Anderson stood up. ‘That,’ he said, ‘is very interesting. I shall have to pay a call on Mr Foster. By the way,’ as he reached the door. ‘That Yugoslav booze that was delivered to Brossard. A nice touch that, George. A touch of class.’

* * *

The Telex room was empty. Foster locked it from the inside and sat at one of the machines. The tape he had stolen from Brossard’s briefcase was in three parts, one of them long, the other two short.

He switched on the machine, fed in the long tape and sat back to watch the message being hammered out at breakneck speed – as in the past he had watched his own stories being transmitted.

The byline, Midas , followed by the dateline and then the first paragraph…. After that Foster sat transfixed as one stunning revelation after another appeared in front of him.

The dollar about to crash… OPEC countries blocking all exports of oil to the United States… Russians dumping dollars… followed by the major speculators… whizz-kid Paul Kingdon involved….

As the last serpentine coil of tape sped through the machine, Foster leaned back in the chair. ‘Christ,’ he exclaimed aloud.

He had infiltrated Bilderberg to put together an exclusive, but he had never envisaged anything on this scale: the facts in front of him spelled out the destruction of the Western economy.

But were they facts? He had no way of knowing; the story wasn’t his. Certainly the author was one of the most reputable financial journalists in the world. But for Nicholas Foster, who had learned responsibility the hard way, that wasn’t sufficient. It had to be his own story. He decided to call Lucas on the Financial Times and seek his advice.

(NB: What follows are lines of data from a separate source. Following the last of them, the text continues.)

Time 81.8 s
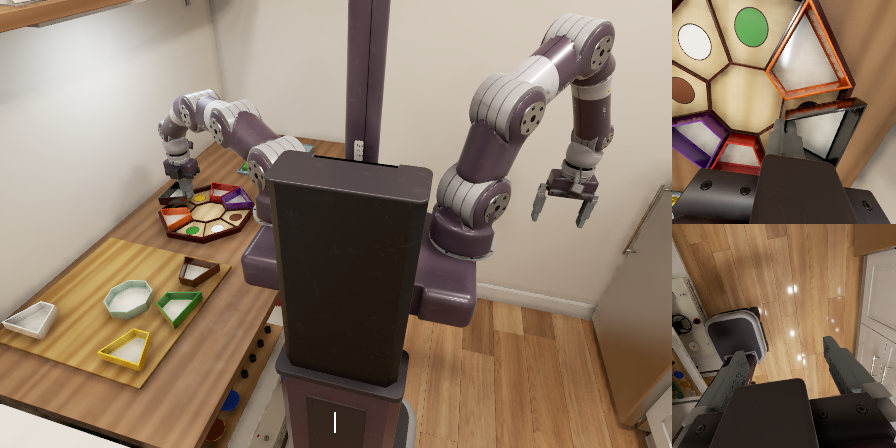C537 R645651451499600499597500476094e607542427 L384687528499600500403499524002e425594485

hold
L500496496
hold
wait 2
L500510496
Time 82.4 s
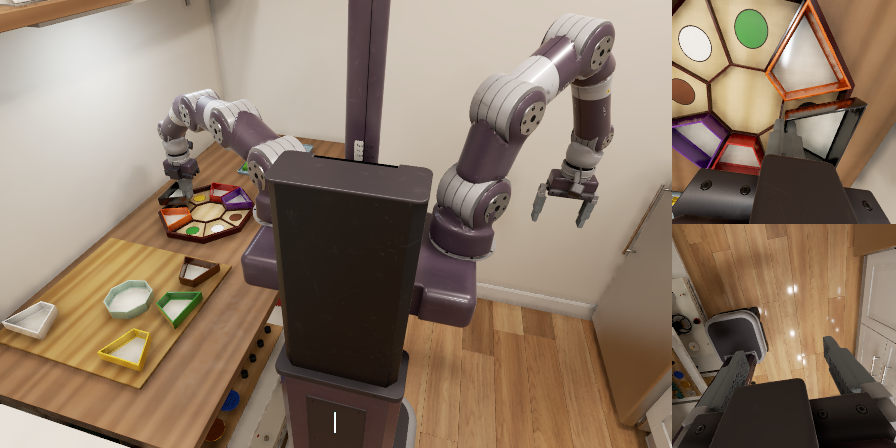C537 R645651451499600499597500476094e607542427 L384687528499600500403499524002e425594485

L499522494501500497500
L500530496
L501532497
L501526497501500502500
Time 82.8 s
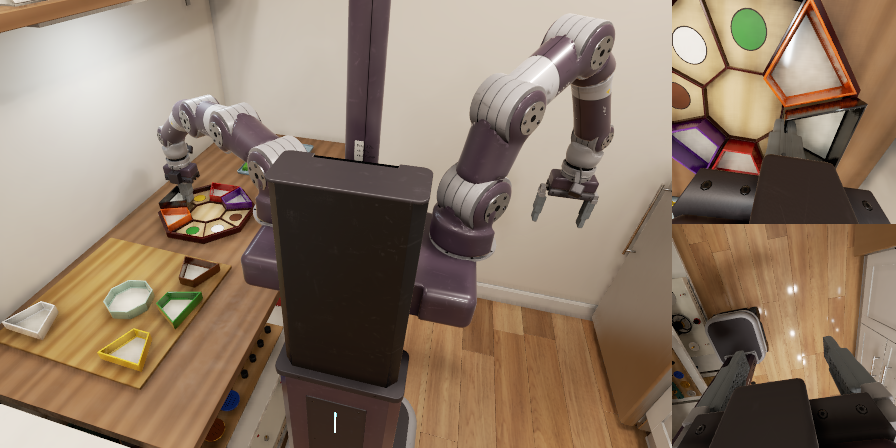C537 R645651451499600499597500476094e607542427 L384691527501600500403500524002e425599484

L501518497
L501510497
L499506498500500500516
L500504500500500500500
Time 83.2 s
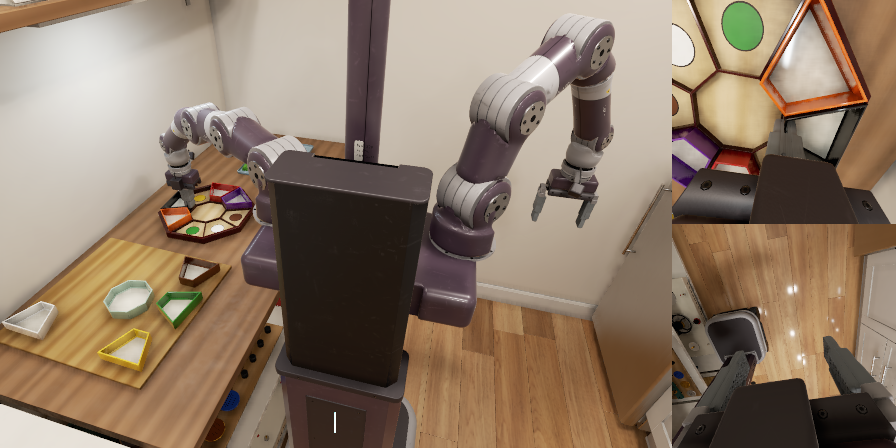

Meanwhile what had he got? Sufficient, certainly, to file a story to the newspaper that had been primed to expect a call from him. It had now been established beyond all doubt that an attempt had been made on the life of Pierre Brossard.

It didn’t require any stroke of genius to write the second paragraph to the story: —

Police and security guards responsible for the safety of some of the most powerful men and women in the Western world fear that the would-be killer may strike again.

Then the fact that the Bilderbergers, including the President of France and the former globe-trotting American Secretary of State, had decided to stay put. Followed by details of the search for bombs and the theory that the shot had been fired from the church tower.

All that was sensational enough. But Foster’s instincts told him that there was more. Paul Kingdon had told Suzy Okana that the financial structure of the world was about to change: Kingdon was named in the story written by Brossard….

He fed the two short tapes into the machine. Brossard seeking and obtaining confirmation that $5 million was being transferred to a numbered account in Zurich. Why had he waited until Bilderberg to make such a transfer?